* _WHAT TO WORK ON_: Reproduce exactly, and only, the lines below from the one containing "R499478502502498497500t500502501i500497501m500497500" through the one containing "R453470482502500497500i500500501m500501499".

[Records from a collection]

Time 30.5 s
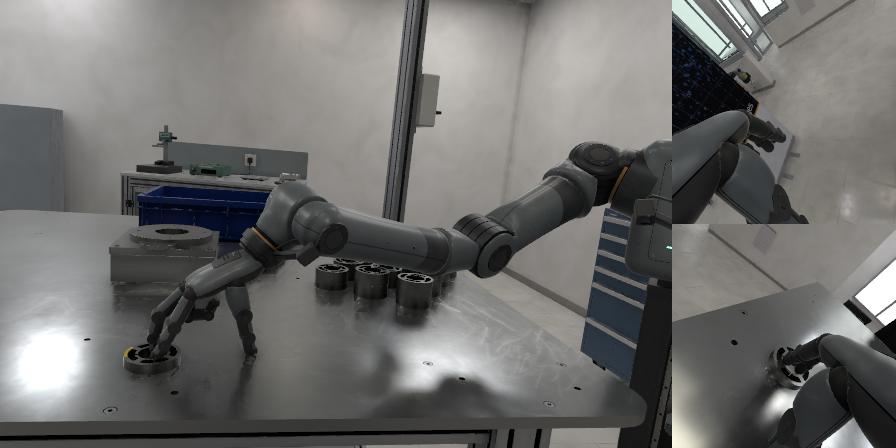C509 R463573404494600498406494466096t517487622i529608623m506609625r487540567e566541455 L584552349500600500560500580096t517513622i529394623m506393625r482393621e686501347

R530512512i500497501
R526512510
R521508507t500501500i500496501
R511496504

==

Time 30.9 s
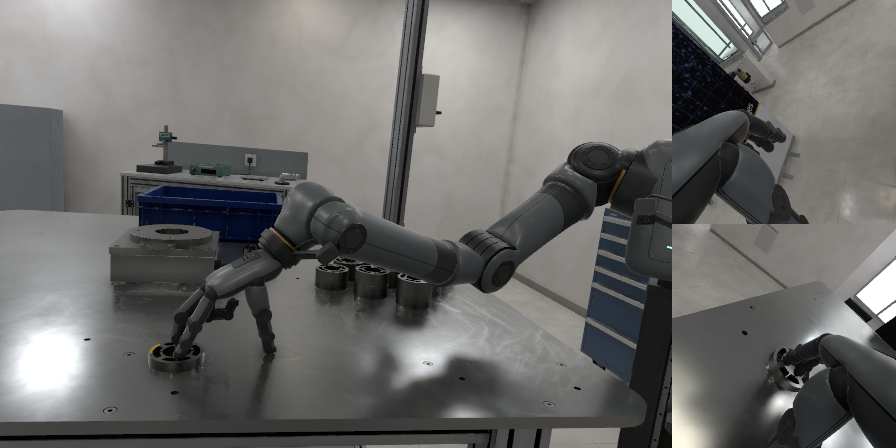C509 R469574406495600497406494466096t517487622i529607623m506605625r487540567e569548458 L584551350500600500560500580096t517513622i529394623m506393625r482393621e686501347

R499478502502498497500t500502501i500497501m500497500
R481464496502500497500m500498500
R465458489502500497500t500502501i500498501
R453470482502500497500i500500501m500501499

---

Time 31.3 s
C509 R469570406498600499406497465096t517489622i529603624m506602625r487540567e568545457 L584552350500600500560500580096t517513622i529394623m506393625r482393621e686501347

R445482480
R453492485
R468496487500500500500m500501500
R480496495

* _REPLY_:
R499478502502498497500t500502501i500497501m500497500
R481464496502500497500m500498500
R465458489502500497500t500502501i500498501
R453470482502500497500i500500501m500501499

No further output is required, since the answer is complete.